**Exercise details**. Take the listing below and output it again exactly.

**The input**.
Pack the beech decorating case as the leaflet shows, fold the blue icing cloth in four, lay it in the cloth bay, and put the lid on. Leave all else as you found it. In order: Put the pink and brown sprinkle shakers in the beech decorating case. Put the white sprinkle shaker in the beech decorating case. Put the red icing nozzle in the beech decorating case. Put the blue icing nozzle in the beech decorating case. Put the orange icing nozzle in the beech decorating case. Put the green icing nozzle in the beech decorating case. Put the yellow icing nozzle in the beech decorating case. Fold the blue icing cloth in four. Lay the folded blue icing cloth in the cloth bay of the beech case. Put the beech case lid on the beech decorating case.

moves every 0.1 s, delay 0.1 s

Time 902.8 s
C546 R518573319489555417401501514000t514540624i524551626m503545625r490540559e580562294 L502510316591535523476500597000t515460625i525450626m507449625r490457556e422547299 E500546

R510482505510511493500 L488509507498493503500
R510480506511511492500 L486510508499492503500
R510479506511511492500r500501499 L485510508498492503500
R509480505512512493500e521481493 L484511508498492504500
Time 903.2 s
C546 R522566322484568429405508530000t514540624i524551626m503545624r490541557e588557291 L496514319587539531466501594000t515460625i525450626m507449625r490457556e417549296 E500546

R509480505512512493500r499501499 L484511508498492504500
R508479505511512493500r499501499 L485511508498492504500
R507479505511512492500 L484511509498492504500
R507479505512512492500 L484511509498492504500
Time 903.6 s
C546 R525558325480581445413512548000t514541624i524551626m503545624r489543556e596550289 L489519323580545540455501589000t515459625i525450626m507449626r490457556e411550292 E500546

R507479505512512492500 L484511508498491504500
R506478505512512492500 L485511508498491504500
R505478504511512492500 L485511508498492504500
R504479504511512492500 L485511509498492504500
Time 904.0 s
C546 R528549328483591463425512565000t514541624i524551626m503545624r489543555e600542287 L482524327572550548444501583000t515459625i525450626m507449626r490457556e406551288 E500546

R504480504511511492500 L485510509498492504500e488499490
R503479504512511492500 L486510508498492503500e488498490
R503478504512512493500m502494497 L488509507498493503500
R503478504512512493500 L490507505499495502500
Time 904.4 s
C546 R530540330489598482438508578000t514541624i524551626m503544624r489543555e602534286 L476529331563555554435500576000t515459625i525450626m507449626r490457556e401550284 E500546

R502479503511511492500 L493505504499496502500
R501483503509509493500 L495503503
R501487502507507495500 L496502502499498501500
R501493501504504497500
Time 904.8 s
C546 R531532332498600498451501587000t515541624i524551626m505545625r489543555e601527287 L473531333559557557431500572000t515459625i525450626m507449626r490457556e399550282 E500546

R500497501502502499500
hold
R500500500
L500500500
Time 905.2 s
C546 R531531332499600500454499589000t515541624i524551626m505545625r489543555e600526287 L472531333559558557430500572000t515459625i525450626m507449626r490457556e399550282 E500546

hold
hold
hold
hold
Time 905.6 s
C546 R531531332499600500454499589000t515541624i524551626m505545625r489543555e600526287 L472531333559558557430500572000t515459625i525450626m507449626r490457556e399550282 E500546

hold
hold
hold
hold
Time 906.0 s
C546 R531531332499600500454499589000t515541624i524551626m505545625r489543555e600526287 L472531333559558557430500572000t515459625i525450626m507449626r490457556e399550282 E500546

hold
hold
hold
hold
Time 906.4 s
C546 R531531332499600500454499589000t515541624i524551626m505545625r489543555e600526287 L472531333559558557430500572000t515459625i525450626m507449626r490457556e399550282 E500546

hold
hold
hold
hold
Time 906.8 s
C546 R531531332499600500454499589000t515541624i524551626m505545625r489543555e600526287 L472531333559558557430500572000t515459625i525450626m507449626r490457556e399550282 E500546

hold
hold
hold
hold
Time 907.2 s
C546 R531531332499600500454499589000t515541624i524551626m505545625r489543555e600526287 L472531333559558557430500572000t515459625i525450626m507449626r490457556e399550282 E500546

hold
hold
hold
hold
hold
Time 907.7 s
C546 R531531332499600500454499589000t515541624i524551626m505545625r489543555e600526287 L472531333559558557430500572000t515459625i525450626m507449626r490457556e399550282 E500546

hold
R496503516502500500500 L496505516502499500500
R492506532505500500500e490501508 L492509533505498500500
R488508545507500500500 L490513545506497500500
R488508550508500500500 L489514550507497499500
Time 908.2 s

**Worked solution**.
Pack the beech decorating case as the leaflet shows, fold the blue icing cloth in four, lay it in the cloth bay, and put the lid on. Leave all else as you found it. In order: Put the pink and brown sprinkle shakers in the beech decorating case. Put the white sprinkle shaker in the beech decorating case. Put the red icing nozzle in the beech decorating case. Put the blue icing nozzle in the beech decorating case. Put the orange icing nozzle in the beech decorating case. Put the green icing nozzle in the beech decorating case. Put the yellow icing nozzle in the beech decorating case. Fold the blue icing cloth in four. Lay the folded blue icing cloth in the cloth bay of the beech case. Put the beech case lid on the beech decorating case.

moves every 0.1 s, delay 0.1 s

Time 902.8 s
C546 R518573319489555417401501514000t514540624i524551626m503545625r490540559e580562294 L502510316591535523476500597000t515460625i525450626m507449625r490457556e422547299 E500546

R510482505510511493500 L488509507498493503500
R510480506511511492500 L486510508499492503500
R510479506511511492500r500501499 L485510508498492503500
R509480505512512493500e521481493 L484511508498492504500
Time 903.2 s
C546 R522566322484568429405508530000t514540624i524551626m503545624r490541557e588557291 L496514319587539531466501594000t515460625i525450626m507449625r490457556e417549296 E500546

R509480505512512493500r499501499 L484511508498492504500
R508479505511512493500r499501499 L485511508498492504500
R507479505511512492500 L484511509498492504500
R507479505512512492500 L484511509498492504500
Time 903.6 s
C546 R525558325480581445413512548000t514541624i524551626m503545624r489543556e596550289 L489519323580545540455501589000t515459625i525450626m507449626r490457556e411550292 E500546

R507479505512512492500 L484511508498491504500
R506478505512512492500 L485511508498491504500
R505478504511512492500 L485511508498492504500
R504479504511512492500 L485511509498492504500
Time 904.0 s
C546 R528549328483591463425512565000t514541624i524551626m503545624r489543555e600542287 L482524327572550548444501583000t515459625i525450626m507449626r490457556e406551288 E500546

R504480504511511492500 L485510509498492504500e488499490
R503479504512511492500 L486510508498492503500e488498490
R503478504512512493500m502494497 L488509507498493503500
R503478504512512493500 L490507505499495502500
Time 904.4 s
C546 R530540330489598482438508578000t514541624i524551626m503544624r489543555e602534286 L476529331563555554435500576000t515459625i525450626m507449626r490457556e401550284 E500546

R502479503511511492500 L493505504499496502500
R501483503509509493500 L495503503
R501487502507507495500 L496502502499498501500
R501493501504504497500
Time 904.8 s
C546 R531532332498600498451501587000t515541624i524551626m505545625r489543555e601527287 L473531333559557557431500572000t515459625i525450626m507449626r490457556e399550282 E500546

R500497501502502499500
hold
R500500500
L500500500
Time 905.2 s
C546 R531531332499600500454499589000t515541624i524551626m505545625r489543555e600526287 L472531333559558557430500572000t515459625i525450626m507449626r490457556e399550282 E500546

hold
hold
hold
hold
Time 905.6 s
C546 R531531332499600500454499589000t515541624i524551626m505545625r489543555e600526287 L472531333559558557430500572000t515459625i525450626m507449626r490457556e399550282 E500546

hold
hold
hold
hold
Time 906.0 s
C546 R531531332499600500454499589000t515541624i524551626m505545625r489543555e600526287 L472531333559558557430500572000t515459625i525450626m507449626r490457556e399550282 E500546

hold
hold
hold
hold
Time 906.4 s
C546 R531531332499600500454499589000t515541624i524551626m505545625r489543555e600526287 L472531333559558557430500572000t515459625i525450626m507449626r490457556e399550282 E500546

hold
hold
hold
hold
Time 906.8 s
C546 R531531332499600500454499589000t515541624i524551626m505545625r489543555e600526287 L472531333559558557430500572000t515459625i525450626m507449626r490457556e399550282 E500546

hold
hold
hold
hold
Time 907.2 s
C546 R531531332499600500454499589000t515541624i524551626m505545625r489543555e600526287 L472531333559558557430500572000t515459625i525450626m507449626r490457556e399550282 E500546

hold
hold
hold
hold
hold
Time 907.7 s
C546 R531531332499600500454499589000t515541624i524551626m505545625r489543555e600526287 L472531333559558557430500572000t515459625i525450626m507449626r490457556e399550282 E500546

hold
R496503516502500500500 L496505516502499500500
R492506532505500500500e490501508 L492509533505498500500
R488508545507500500500 L490513545506497500500
R488508550508500500500 L489514550507497499500
Time 908.2 s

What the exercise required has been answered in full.